Edgar Altszyler


The Undesirable Dependence on Frequency of Gender Bias Metrics Based on Word Embeddings
Francisco Valentini | Germán Rosati | Diego Fernandez Slezak | Edgar Altszyler
Findings of the Association for Computational Linguistics: EMNLP 2022

Numerous works use word embedding-based metrics to quantify societal biases and stereotypes in texts. Recent studies have found that word embeddings can capture semantic similarity but may be affected by word frequency. In this work we study the effect of frequency when measuring female vs. male gender bias with word embedding-based bias quantification methods. We find that Skip-gram with negative sampling and GloVe tend to detect male bias in high frequency words, while GloVe tends to return female bias in low frequency words. We show these behaviors still exist when words are randomly shuffled. This proves that the frequency-based effect observed in unshuffled corpora stems from properties of the metric rather than from word associations. The effect is spurious and problematic since bias metrics should depend exclusively on word co-occurrences and not individual word frequencies. Finally, we compare these results with the ones obtained with an alternative metric based on Pointwise Mutual Information. We find that this metric does not show a clear dependence on frequency, even though it is slightly skewed towards male bias across all frequencies.


Using contextual information for automatic triage of posts in a peer-support forum
Edgar Altszyler | Ariel J. Berenstein | David Milne | Rafael A. Calvo | Diego Fernandez Slezak
Proceedings of the Fifth Workshop on Computational Linguistics and Clinical Psychology: From Keyboard to Clinic

Mental health forums are online spaces where people can share their experiences anonymously and get peer support. These forums, require the supervision of moderators to provide support in delicate cases, such as posts expressing suicide ideation.
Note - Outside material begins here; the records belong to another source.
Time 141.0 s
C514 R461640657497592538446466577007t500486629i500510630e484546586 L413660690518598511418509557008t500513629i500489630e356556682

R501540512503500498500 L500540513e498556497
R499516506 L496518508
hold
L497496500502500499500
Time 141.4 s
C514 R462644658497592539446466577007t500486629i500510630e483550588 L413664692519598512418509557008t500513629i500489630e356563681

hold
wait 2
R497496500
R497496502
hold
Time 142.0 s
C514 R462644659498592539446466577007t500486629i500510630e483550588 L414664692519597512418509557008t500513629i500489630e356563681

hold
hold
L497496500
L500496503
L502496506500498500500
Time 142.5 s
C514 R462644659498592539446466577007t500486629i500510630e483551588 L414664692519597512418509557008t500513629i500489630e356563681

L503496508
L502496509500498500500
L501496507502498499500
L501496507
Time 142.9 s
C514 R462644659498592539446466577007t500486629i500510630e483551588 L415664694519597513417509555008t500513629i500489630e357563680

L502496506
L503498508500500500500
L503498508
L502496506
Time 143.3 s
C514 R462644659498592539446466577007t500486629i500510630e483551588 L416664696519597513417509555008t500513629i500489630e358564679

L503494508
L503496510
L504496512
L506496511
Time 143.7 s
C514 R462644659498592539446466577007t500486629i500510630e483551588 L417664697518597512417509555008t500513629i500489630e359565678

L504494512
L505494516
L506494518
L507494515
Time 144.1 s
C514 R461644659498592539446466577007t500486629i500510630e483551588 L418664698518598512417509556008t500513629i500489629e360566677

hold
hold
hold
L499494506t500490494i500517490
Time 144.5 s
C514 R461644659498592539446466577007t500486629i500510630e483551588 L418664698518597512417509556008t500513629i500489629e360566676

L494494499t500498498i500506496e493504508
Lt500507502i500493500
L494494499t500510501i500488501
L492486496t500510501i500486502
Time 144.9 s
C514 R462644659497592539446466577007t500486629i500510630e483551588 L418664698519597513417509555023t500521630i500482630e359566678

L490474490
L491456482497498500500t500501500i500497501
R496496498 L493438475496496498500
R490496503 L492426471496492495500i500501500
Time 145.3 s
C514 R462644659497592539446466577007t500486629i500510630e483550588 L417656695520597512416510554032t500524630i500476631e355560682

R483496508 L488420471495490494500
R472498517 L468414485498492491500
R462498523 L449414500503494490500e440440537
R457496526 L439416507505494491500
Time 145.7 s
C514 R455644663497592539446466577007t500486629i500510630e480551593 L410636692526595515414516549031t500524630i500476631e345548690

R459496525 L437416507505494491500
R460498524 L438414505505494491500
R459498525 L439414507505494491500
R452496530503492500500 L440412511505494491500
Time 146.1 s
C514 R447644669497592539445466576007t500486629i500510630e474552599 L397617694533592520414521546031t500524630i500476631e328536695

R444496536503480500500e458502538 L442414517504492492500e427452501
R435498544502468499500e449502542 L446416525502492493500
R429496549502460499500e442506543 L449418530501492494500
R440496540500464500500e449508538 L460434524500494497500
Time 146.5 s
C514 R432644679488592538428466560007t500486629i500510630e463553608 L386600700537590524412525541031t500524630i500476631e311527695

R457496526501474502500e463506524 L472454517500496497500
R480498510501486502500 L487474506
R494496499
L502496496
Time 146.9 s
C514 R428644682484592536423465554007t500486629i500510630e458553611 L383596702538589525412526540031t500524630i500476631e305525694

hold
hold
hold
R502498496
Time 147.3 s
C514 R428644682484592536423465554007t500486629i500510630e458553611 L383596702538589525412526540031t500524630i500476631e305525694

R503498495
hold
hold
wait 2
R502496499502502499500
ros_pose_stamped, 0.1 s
The large increase in the number of forum users makes the task of the moderators unmanageable without the help of automatic triage systems. In the present paper, we present a Machine Learning approach for the triage of posts. Most approaches in the literature focus on the content of the posts, but only a few authors take advantage of features extracted from the context in which they appear. Our approach consists of the development and implementation of a large variety of new features from both, the content and the context of posts, such as previous messages, interaction with other users and author’s history. Our method has competed in the CLPsych 2017 Shared Task, obtaining the first place for several of the subtasks. Moreover, we also found that models that take advantage of post context improve significantly its performance in the detection of flagged posts (posts that require moderators attention), as well as those that focus on post content outperforms in the detection of most urgent events.

pdf bib
Corpus Specificity in LSA and Word2vec: The Role of Out-of-Domain Documents
Edgar Altszyler | Mariano Sigman | Diego Fernández Slezak
Proceedings of the Third Workshop on Representation Learning for NLP

Despite the popularity of word embeddings, the precise way by which they acquire semantic relations between words remain unclear. In the present article, we investigate whether LSA and word2vec capacity to identify relevant semantic relations increases with corpus size. One intuitive hypothesis is that the capacity to identify relevant associations should increase as the amount of data increases. However, if corpus size grows in topics which are not specific to the domain of interest, signal to noise ratio may weaken. Here we investigate the effect of corpus specificity and size in word-embeddings, and for this, we study two ways for progressive elimination of documents: the elimination of random documents vs. the elimination of documents unrelated to a specific task. We show that word2vec can take advantage of all the documents, obtaining its best performance when it is trained with the whole corpus. On the contrary, the specialization (removal of out-of-domain documents) of the training corpus, accompanied by a decrease of dimensionality, can increase LSA word-representation quality while speeding up the processing time. From a cognitive-modeling point of view, we point out that LSA’s word-knowledge acquisitions may not be efficiently exploiting higher-order co-occurrences and global relations, whereas word2vec does.